CMS - Focusing on Funds | Double Trouble - France and Luxembourg double tax treaty
This Focusing on Funds update looks at a specific hot tax topic affecting how and where funds are structured. In addition to the increased general focus on domiciliation policies, fund managers and investors need to think twice if they are investing in French real estate through Luxembourg holding vehicles.
New double tax treaty
France and Luxembourg have signed a new double tax treaty which is likely to come into force in early 2019 and affect investment in French real estate. It includes several changes to implement the OECD Multilateral Instrument, part of the international BEPS project. Significant changes include:
- an anti-treaty shopping provision;
- tougher permanent establishment rules;
- higher withholding taxes; and
- extended rules to tax Luxembourg companies holding French real estate.
Many funds and asset holding structures are influenced by tax considerations. Jurisdictions such as Luxembourg, which combine advantageous holding company regimes with a wide network of double tax treaties, are widely used. Their treaties allow income and gains to be repatriated from other countries with minimal withholding taxes and their domestic tax laws result in little tax cost in the holding vehicle.
What is BEPS (Base Erosion and Profit Shifting) about?
BEPS is a G20 initiative designed to protect the tax bases of developed economies and prevent the shifting of taxable profits to tax havens and other low tax jurisdictions.
All participating states have agreed to introduce some form of anti-abuse clause in their treaties. BEPS includes a Multilateral Instrument (“MLI”). It is designed to modify the tax treaties of participating states, generally where they opt for the same provisions, to implement key BEPS actions without the need to amend all their individual bilateral treaties.
Treaty abuse (treaty shopping)
One of the key concerns of the BEPS project was to prevent the setting up of entities with no real substance in a particular jurisdiction merely to access its tax treaties.
The France and Luxembourg double tax treaty introduces an anti-treaty shopping provision dis-applying treaty benefits if itis reasonable to conclude that obtaining treaty protection was one of the principal purposes of a transaction or arrangement.

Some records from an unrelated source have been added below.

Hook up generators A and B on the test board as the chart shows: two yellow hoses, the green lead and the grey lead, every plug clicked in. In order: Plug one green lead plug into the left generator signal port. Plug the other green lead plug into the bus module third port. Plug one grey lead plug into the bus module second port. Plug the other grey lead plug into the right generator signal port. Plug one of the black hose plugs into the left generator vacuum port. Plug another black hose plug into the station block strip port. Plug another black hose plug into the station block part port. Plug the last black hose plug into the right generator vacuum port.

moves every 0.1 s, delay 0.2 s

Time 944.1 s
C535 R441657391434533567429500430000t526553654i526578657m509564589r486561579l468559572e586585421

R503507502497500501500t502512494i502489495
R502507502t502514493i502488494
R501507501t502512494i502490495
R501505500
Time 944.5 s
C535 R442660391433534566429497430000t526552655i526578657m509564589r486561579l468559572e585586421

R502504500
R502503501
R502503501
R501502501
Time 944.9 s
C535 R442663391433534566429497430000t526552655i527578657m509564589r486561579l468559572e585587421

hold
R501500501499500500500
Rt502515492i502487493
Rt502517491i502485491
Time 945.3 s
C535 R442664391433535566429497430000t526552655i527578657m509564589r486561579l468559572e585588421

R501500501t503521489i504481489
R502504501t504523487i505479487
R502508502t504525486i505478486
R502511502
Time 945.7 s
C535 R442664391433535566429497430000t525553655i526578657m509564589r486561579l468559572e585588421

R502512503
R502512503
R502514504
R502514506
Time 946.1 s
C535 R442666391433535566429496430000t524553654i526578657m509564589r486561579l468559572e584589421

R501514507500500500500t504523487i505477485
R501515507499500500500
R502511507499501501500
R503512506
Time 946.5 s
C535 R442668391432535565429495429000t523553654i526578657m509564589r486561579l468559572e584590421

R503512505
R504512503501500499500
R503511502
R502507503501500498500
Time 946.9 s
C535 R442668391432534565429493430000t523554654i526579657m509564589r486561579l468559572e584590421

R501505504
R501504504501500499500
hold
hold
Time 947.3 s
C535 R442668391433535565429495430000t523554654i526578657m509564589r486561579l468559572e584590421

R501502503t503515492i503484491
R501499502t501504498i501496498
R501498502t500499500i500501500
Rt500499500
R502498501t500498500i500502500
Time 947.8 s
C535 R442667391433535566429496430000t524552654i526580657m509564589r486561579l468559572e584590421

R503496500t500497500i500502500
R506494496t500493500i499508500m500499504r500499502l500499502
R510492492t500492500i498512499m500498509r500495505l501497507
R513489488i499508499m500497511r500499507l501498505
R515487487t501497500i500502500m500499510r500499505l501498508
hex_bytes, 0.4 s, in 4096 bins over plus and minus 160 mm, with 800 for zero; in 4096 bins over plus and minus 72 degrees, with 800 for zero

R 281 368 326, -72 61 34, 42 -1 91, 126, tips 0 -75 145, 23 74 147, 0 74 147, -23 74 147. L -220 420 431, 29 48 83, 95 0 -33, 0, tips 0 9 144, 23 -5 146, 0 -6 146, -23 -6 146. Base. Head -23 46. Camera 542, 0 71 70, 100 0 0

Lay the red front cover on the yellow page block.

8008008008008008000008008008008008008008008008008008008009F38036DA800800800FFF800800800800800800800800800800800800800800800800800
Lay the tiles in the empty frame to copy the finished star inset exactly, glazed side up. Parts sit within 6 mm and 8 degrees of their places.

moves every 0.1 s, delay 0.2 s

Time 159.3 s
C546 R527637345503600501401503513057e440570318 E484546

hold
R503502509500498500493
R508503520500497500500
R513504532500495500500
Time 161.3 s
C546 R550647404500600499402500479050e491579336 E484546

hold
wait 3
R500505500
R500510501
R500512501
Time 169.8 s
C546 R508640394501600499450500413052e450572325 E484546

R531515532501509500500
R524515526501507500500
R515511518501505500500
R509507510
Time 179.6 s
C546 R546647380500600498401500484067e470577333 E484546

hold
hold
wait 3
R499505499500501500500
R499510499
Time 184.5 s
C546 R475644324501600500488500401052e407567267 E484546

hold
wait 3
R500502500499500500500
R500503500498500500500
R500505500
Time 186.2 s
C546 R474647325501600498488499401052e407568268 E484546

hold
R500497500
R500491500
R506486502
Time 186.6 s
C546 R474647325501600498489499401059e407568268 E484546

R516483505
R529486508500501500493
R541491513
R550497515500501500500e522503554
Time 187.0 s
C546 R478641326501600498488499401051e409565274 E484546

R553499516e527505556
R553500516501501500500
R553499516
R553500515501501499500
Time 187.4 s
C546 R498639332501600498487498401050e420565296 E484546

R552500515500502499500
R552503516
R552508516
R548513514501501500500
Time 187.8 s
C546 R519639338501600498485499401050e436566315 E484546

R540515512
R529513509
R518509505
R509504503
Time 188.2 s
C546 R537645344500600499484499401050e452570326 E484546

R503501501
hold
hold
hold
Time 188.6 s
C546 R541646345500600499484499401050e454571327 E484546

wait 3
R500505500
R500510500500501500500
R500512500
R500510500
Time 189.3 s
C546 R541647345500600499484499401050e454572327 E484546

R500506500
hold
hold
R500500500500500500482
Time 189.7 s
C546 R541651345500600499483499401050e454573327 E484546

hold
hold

Fund managers should be alert to this risk where their funds are heavily reliant on treaty relief. A Luxembourg holding company will therefore need to show it had substance in Luxembourg and had been set up there for commercial reasons rather than solely or mainly to secure benefits of the France/Luxembourg treaty.
Most double tax treaties provide that a commercial enterprise of one state will only be taxed in the other state if it is carrying on business there through a permanent establishment such as a branch or dependent agent.
Many have successfully avoided creating a permanent establishment in a particular country by ensuring that their representatives there did not have the authority to enter into contracts; representatives could negotiate terms but had to refer customers to the company’s overseas headquarters for formal conclusion of contracts. The MLI contains optional provisions which treat such arrangements as giving rise to a permanent establishment.
Under the new double tax treaty it will be more difficult for Luxembourg enterprises with agents in France to avoid creating a permanent establishment (a taxable presence) in France; if an agent habitually negotiates contracts in France which are routinely concluded without material modification in Luxembourg, the Luxembourg company is now likely to have a permanent establishment in France.
Dividends paid by real estate investment companies such as French OPCIs will be subject to higher withholding taxes.
Currently withholding tax is only 5% if the shareholder holds 25% or more of the OPCI, but this will increase to 15% if the shareholder holds less than 10% and to 30% if it holds 10% or more, unless the shareholder is a Luxembourg vehicle equivalent to a French fund (i.e. regulated at fund level), for example a Luxembourg SIF, in which case the rate is 15%.
Luxembourg companies holding French real estate
The rule which permits France to tax Luxembourg residents’ gains on the sale of shares (where the value of the shares is derived as to more than 50% from land in France) is now stated to apply where the 50% threshold has been exceeded at any time during the 365 days preceding the disposal, so cannot be circumvented by disposing of the property in the months before the share sale.